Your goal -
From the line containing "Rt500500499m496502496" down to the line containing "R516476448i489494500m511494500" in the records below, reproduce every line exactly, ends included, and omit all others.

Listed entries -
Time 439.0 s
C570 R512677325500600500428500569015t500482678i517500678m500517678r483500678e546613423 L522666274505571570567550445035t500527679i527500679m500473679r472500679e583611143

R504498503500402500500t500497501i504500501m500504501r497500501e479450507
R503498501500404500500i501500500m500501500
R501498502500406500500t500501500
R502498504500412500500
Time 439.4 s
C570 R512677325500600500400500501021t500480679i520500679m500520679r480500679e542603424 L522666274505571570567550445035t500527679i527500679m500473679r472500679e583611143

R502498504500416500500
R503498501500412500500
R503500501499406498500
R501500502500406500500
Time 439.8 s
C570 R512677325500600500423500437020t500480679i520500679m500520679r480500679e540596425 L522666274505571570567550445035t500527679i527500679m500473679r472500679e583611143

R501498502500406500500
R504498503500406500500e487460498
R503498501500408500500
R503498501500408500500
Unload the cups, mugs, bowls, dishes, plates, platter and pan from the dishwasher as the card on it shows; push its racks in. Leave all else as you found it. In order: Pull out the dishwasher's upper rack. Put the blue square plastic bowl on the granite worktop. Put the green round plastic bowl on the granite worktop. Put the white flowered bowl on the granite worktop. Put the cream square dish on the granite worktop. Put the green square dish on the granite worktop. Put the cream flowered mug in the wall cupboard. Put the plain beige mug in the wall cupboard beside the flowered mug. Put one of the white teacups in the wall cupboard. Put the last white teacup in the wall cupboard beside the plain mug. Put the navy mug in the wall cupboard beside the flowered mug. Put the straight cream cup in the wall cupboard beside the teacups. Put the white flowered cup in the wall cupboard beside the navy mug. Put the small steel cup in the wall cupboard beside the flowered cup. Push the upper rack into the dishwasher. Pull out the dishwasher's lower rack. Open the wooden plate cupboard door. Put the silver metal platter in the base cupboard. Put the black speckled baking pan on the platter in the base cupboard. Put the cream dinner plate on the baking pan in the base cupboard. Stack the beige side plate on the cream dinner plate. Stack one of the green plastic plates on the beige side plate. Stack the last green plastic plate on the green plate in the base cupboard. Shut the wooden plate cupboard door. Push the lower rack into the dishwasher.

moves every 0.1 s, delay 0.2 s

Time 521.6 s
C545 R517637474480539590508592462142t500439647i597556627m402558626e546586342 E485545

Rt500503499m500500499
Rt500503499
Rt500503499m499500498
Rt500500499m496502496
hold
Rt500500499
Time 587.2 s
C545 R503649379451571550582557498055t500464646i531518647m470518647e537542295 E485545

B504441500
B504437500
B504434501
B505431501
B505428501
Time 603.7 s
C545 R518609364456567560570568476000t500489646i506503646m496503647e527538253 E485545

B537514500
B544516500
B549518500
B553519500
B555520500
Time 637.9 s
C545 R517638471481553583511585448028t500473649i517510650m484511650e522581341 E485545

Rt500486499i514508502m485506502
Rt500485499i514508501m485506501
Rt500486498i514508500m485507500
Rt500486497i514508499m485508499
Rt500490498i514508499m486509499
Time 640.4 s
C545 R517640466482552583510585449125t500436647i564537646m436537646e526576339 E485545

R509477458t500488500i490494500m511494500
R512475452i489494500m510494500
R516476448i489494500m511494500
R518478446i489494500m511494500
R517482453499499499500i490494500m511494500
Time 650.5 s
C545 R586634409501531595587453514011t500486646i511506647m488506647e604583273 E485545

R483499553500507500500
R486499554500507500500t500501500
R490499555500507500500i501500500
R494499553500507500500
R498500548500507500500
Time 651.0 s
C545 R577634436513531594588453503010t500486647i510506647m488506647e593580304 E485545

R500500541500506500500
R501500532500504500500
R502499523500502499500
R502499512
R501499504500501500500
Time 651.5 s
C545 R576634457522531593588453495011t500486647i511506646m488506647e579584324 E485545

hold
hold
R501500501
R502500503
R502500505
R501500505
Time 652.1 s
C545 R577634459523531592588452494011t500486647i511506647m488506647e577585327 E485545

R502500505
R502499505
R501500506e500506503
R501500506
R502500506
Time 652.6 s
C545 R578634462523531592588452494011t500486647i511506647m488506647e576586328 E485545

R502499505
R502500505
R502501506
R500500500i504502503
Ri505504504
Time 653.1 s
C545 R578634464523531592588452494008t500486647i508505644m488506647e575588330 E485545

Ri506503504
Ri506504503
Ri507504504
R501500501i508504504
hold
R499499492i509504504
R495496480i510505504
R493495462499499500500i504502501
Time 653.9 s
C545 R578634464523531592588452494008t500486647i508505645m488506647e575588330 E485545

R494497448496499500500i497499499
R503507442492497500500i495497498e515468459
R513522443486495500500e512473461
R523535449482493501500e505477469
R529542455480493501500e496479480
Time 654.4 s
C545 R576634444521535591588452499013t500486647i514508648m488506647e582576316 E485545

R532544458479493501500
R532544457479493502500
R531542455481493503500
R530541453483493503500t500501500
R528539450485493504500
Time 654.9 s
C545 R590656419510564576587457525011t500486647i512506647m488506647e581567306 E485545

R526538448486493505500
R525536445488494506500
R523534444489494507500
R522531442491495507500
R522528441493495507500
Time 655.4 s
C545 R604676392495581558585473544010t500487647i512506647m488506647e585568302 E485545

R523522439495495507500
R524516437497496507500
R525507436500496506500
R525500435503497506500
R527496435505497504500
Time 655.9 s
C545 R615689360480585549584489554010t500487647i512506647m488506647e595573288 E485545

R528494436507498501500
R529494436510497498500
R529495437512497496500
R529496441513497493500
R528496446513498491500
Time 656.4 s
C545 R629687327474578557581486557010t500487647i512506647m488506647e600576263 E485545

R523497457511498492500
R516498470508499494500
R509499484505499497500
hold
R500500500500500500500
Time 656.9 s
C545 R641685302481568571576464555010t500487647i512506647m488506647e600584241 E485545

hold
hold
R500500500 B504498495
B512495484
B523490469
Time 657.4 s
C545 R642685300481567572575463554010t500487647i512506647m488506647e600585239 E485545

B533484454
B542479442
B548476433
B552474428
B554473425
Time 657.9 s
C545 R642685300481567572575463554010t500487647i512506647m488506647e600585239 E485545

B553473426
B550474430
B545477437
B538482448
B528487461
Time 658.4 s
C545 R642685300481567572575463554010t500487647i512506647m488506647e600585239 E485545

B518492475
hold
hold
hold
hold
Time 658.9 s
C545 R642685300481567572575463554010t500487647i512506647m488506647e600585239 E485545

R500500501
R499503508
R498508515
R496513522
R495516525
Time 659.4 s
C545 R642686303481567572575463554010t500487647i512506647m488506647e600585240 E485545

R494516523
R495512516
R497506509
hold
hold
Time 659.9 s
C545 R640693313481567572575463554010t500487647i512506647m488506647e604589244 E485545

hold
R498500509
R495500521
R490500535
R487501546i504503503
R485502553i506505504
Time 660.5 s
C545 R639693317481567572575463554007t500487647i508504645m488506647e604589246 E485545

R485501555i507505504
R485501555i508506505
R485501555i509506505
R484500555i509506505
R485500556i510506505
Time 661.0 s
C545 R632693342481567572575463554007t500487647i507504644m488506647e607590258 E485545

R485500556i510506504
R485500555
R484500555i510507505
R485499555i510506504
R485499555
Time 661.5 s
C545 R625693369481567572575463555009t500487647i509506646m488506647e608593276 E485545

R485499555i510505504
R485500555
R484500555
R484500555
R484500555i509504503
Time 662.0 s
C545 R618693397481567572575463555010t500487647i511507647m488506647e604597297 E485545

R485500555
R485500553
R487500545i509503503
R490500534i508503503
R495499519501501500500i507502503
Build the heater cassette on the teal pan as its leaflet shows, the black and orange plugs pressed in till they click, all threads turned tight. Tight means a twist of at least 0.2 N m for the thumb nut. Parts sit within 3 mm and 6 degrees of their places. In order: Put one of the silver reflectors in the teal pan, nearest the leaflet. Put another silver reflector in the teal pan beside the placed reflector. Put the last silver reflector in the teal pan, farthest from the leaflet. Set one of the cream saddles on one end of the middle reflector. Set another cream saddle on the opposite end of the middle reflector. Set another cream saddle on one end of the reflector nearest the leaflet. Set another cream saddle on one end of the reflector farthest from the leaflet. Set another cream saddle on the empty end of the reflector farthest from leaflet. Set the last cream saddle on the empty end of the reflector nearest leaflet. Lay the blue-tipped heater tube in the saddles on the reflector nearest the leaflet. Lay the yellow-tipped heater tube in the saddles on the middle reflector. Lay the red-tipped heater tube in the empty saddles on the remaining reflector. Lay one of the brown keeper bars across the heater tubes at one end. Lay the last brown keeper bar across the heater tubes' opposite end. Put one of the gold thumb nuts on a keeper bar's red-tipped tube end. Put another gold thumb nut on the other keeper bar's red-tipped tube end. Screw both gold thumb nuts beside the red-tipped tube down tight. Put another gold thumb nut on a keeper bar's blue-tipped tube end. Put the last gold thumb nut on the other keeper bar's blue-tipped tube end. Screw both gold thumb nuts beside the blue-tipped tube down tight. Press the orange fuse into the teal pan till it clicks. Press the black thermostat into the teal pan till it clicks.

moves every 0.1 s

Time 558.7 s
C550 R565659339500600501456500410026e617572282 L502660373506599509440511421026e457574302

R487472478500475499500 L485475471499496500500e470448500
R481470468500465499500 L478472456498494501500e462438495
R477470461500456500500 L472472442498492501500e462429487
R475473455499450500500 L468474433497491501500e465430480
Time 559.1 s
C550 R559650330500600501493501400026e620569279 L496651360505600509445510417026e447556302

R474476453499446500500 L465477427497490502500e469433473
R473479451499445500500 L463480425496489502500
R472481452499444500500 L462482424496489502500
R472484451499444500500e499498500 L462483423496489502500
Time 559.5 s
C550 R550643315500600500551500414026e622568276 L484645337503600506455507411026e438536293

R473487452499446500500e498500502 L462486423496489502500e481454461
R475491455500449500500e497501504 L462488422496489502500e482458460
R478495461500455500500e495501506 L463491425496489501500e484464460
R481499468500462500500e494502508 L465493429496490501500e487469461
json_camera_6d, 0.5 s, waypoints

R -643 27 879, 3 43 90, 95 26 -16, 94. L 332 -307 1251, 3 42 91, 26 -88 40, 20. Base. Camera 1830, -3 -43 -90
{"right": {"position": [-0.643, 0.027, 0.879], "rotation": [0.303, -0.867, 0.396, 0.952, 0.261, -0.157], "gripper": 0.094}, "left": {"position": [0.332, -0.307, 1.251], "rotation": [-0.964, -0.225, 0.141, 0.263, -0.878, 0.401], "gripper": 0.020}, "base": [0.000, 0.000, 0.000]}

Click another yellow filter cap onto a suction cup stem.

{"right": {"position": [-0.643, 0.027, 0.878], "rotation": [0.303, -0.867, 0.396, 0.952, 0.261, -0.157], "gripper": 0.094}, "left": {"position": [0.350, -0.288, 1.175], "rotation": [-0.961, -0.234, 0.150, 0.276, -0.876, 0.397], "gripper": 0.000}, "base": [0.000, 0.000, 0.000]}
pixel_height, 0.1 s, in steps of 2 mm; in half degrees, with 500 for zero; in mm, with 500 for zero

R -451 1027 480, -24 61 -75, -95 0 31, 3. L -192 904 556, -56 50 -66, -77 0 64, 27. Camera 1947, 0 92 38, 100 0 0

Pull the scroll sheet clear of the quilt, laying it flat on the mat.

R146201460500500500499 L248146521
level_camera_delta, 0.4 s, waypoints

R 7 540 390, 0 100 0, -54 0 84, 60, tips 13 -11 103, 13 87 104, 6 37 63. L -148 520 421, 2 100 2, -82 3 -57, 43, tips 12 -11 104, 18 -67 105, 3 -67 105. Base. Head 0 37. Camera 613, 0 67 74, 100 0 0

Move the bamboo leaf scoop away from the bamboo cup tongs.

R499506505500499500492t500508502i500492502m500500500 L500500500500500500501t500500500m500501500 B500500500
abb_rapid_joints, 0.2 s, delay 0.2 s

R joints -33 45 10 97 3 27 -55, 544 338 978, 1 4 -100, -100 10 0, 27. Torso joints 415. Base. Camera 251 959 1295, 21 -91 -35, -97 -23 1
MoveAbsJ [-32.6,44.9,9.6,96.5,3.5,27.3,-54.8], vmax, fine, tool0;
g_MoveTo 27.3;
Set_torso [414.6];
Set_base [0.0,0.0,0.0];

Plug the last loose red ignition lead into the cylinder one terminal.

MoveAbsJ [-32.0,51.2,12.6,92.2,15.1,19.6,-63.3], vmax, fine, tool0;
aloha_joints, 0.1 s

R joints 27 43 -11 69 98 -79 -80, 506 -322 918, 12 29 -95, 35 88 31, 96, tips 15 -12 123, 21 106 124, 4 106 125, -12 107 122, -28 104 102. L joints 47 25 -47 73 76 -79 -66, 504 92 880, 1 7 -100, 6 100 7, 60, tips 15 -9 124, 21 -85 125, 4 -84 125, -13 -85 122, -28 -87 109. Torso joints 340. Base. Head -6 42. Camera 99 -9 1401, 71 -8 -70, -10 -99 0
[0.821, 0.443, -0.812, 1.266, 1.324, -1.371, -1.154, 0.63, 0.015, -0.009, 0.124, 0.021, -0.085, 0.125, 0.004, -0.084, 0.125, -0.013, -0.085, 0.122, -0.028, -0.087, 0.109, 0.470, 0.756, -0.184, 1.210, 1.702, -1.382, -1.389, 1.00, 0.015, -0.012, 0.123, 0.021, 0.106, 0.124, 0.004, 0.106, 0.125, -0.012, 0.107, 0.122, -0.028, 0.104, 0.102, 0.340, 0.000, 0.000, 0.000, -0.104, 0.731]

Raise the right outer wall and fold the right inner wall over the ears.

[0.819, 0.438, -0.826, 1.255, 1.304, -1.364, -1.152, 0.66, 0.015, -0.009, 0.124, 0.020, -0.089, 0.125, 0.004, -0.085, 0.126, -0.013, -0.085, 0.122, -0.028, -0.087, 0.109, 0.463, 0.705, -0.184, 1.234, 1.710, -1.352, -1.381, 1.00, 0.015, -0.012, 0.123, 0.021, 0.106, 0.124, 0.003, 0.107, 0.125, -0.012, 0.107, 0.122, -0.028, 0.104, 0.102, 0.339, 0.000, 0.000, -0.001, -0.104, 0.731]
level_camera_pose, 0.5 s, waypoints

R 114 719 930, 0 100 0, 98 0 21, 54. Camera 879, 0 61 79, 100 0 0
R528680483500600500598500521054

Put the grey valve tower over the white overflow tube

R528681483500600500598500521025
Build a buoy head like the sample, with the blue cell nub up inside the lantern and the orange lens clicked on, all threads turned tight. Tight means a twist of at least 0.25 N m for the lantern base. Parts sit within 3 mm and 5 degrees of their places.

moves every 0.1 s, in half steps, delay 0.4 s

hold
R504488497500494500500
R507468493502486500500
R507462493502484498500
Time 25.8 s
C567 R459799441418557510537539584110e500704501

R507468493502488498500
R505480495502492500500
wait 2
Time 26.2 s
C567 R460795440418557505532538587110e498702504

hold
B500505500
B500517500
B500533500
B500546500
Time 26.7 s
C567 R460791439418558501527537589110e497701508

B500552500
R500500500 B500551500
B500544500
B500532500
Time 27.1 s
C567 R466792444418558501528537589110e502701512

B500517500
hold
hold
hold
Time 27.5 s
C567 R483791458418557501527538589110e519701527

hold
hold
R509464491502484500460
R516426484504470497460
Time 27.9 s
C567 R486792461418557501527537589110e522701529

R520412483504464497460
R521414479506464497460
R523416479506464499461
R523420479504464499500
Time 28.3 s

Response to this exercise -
Rt500500499m496502496
hold
Rt500500499
Time 587.2 s
C545 R503649379451571550582557498055t500464646i531518647m470518647e537542295 E485545

B504441500
B504437500
B504434501
B505431501
B505428501
Time 603.7 s
C545 R518609364456567560570568476000t500489646i506503646m496503647e527538253 E485545

B537514500
B544516500
B549518500
B553519500
B555520500
Time 637.9 s
C545 R517638471481553583511585448028t500473649i517510650m484511650e522581341 E485545

Rt500486499i514508502m485506502
Rt500485499i514508501m485506501
Rt500486498i514508500m485507500
Rt500486497i514508499m485508499
Rt500490498i514508499m486509499
Time 640.4 s
C545 R517640466482552583510585449125t500436647i564537646m436537646e526576339 E485545

R509477458t500488500i490494500m511494500
R512475452i489494500m510494500
R516476448i489494500m511494500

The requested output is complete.